I'm a physicist who's research has lead him into the theory of stochastic differential equations. If this question is not appropriate for this forum, please feel free to delete it.
So I've been following through Bernt Oksendal's Stochastic Differential Equations: An Introduction with Applications (5th edition). In it, he discusses a time homogeneous, one dimensional stochastic process $\{X_t\}_{t \ge 0}$, which solves the SDE $$ dX_t = a(X_t) dt + b(X_t) dW_t, \quad X_0 = x_0 \quad \mathbb{P} - a.s. $$ (This of course assumes that $a(\cdot)$ and $b(\cdot)$ are Ito integrable and I'm happy to take them as smooth infinitely differentiable bounded functions that vanish at infinity.) My question involves considering two additional (smooth) functions $f(x)$ and $g(x)$ where $f(x) \ne g(x)$ in general but do satisfy the equality, $$ f(x_0) = g(x_0). $$
My question is given this equality, must we conclude from the backward Kolomogorov equation that $$ \mathbb{E}(f(X_T) ) = \mathbb{E}(g(X_T) ) $$ for any time $T \ge 0$?

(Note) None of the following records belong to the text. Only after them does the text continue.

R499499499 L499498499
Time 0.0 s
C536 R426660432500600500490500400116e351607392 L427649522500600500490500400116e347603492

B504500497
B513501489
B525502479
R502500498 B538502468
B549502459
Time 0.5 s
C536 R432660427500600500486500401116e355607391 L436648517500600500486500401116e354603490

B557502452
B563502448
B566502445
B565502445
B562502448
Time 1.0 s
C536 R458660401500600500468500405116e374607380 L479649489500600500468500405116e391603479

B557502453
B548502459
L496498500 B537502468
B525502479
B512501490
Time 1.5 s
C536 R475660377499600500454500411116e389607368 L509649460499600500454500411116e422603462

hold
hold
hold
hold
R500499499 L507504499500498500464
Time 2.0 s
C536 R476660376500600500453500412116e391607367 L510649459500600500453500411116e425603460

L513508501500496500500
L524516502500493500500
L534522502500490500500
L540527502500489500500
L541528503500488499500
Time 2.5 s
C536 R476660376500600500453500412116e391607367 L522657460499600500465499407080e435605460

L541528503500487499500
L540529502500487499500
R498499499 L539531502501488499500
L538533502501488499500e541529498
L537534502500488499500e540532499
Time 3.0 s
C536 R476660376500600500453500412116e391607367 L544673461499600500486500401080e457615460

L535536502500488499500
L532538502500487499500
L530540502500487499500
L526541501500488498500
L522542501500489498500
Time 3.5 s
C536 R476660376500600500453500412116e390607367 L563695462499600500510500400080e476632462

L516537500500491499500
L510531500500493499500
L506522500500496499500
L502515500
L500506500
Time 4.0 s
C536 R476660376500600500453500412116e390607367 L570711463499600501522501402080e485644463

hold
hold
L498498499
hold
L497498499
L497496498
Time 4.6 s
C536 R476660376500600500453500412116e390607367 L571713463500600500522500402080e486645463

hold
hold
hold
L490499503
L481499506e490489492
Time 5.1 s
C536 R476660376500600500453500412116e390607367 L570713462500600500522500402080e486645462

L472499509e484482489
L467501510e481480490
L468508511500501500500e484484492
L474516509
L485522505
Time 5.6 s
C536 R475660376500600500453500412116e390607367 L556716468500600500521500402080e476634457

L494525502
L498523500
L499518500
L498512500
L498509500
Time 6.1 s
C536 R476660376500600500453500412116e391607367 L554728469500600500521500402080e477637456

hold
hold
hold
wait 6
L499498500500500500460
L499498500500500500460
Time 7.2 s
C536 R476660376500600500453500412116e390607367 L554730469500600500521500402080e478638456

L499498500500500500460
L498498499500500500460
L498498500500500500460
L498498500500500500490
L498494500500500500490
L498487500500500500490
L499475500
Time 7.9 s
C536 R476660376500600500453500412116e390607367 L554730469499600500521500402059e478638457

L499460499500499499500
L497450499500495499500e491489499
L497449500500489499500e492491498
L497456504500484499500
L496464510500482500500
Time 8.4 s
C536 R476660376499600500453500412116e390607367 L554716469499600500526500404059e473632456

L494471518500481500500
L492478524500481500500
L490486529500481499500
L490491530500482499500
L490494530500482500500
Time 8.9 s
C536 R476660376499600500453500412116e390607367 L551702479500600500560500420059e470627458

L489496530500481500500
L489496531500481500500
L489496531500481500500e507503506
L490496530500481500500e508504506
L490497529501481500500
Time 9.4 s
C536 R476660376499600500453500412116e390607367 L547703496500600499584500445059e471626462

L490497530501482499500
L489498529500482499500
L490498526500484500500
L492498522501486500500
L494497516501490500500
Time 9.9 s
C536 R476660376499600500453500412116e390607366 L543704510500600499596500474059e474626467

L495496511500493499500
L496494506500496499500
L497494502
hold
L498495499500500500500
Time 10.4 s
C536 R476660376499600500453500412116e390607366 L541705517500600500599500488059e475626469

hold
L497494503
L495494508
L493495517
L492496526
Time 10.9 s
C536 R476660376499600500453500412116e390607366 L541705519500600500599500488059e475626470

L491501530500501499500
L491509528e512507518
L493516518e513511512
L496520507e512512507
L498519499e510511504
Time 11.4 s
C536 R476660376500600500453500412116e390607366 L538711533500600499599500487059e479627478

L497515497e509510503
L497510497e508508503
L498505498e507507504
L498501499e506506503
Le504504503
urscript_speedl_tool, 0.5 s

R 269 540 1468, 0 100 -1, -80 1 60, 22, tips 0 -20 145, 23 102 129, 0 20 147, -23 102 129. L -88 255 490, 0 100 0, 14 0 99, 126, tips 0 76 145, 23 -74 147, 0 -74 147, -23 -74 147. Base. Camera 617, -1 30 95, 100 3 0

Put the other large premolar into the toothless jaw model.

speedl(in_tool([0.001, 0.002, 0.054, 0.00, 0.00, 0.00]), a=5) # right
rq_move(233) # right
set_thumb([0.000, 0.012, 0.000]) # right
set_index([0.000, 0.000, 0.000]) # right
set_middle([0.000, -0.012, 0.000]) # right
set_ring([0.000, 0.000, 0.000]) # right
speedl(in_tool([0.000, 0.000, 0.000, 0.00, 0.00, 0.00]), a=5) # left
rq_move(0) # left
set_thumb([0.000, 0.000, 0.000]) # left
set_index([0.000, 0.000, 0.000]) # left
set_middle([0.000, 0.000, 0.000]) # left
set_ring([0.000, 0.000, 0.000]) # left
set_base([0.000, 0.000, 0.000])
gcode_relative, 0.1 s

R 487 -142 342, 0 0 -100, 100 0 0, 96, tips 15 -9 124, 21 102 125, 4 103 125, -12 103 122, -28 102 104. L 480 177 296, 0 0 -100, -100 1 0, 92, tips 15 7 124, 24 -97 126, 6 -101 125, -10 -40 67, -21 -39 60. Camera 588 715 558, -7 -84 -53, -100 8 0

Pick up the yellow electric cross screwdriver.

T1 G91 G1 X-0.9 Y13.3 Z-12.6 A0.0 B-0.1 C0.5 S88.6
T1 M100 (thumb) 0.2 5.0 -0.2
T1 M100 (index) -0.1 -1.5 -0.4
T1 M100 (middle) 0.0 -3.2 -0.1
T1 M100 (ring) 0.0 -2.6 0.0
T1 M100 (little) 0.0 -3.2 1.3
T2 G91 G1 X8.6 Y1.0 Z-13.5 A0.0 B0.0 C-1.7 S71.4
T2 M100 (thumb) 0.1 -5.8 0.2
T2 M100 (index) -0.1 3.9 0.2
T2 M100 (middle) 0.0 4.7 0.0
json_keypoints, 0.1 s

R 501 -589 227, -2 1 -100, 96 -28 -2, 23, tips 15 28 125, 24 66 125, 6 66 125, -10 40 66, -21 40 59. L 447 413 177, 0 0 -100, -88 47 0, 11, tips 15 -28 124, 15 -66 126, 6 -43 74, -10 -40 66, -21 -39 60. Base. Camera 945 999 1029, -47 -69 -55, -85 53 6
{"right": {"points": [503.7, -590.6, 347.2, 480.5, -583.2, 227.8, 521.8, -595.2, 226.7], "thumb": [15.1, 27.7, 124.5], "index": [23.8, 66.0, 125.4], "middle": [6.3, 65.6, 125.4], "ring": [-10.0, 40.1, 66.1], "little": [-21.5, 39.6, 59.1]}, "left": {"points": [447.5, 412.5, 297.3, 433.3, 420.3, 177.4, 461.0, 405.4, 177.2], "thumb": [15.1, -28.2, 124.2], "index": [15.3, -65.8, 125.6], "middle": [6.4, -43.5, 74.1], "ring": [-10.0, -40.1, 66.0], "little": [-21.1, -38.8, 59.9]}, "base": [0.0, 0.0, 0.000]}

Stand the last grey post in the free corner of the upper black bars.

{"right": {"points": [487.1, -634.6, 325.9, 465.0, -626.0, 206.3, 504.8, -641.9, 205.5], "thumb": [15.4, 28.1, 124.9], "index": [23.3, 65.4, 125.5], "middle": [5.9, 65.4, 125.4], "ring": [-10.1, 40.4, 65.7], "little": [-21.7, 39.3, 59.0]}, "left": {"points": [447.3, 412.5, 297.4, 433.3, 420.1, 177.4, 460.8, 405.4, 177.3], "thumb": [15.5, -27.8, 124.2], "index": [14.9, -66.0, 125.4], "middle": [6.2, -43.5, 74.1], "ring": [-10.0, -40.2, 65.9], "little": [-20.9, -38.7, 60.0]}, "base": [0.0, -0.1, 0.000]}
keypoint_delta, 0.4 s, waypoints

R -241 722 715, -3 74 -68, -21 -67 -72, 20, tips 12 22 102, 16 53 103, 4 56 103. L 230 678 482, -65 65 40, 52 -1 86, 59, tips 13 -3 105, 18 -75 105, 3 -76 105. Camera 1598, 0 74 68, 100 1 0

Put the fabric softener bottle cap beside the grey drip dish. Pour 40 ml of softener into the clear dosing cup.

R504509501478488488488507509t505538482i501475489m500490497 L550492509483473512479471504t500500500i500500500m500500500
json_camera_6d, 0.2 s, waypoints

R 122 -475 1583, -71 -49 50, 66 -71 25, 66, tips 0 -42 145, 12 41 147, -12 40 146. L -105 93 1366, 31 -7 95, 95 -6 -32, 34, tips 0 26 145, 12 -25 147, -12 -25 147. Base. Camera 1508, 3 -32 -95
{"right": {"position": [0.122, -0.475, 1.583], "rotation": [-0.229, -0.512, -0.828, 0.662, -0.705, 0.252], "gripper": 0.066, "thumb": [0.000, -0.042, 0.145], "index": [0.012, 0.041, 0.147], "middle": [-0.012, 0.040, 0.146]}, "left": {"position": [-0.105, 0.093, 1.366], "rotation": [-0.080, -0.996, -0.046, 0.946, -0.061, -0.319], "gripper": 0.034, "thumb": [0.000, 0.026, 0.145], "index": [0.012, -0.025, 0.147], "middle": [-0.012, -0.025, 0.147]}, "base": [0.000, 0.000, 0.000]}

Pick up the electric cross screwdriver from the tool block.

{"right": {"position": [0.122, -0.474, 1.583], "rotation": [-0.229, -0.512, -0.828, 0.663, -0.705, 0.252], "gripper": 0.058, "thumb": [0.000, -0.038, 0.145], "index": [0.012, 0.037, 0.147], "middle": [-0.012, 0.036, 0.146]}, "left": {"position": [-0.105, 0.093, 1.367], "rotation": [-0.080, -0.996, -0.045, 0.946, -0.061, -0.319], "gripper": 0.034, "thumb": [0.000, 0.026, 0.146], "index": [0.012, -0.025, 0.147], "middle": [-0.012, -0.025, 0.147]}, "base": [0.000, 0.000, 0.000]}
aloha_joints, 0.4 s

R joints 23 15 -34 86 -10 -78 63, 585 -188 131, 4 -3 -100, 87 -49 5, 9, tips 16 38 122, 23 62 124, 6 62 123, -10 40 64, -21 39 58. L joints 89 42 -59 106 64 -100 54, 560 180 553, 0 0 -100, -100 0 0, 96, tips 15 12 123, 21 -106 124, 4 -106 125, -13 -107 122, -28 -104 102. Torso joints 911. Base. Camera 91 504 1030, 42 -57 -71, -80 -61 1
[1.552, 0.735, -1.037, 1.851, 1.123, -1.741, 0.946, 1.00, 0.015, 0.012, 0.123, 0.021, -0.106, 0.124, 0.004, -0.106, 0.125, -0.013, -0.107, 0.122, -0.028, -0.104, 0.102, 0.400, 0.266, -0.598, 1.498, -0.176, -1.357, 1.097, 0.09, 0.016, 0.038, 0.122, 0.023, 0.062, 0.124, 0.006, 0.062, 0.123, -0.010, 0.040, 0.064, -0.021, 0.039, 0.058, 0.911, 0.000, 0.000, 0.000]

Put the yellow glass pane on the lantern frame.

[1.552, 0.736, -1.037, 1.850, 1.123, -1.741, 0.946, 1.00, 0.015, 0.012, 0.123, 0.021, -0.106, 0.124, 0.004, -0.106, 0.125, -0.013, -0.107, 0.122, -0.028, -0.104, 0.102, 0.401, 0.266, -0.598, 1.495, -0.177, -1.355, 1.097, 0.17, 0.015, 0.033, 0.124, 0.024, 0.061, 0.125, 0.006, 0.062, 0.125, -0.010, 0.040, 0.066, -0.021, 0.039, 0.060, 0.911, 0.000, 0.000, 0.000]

I am lead to this conclusion because the backward Kolmogorov equation says that, we can consider $$ u(t, x_0) = \mathbb{E}( g(X_t) ) $$ where $u(t, x)$ solves the PDE $$ \frac{\partial}{\partial t} u(t, x) = a(x) \frac{\partial u}{\partial x} (t, x) + \frac{1}{2}b(x) \frac{\partial^2u}{\partial x^2} (t, x) $$ with the initial condition, $u(0, x_0) = g(x_0)$.
Now instead of considering $g$ we considered the function $\mathbb{E}( f(X_t) )$. I believe I would write down the same equation subject to the same initial condition. This leads me to conclude that $ \mathbb{E}(f(X_T) ) = \mathbb{E}(g(X_T) )$, regardless of how $f(x)$ and $g(x)$ may behave away from $x_0$.
My intuition says this is not correct and that the derivative information about $f$ and $g$ must be factored into it some how. Is it that the initial condition is really a boundary condition and we are really saying that $u(0, x) = g(x)$ for any $x$?
Having typed this out I think I might have answered my own question, but any feedback would be appreciated!
thanks.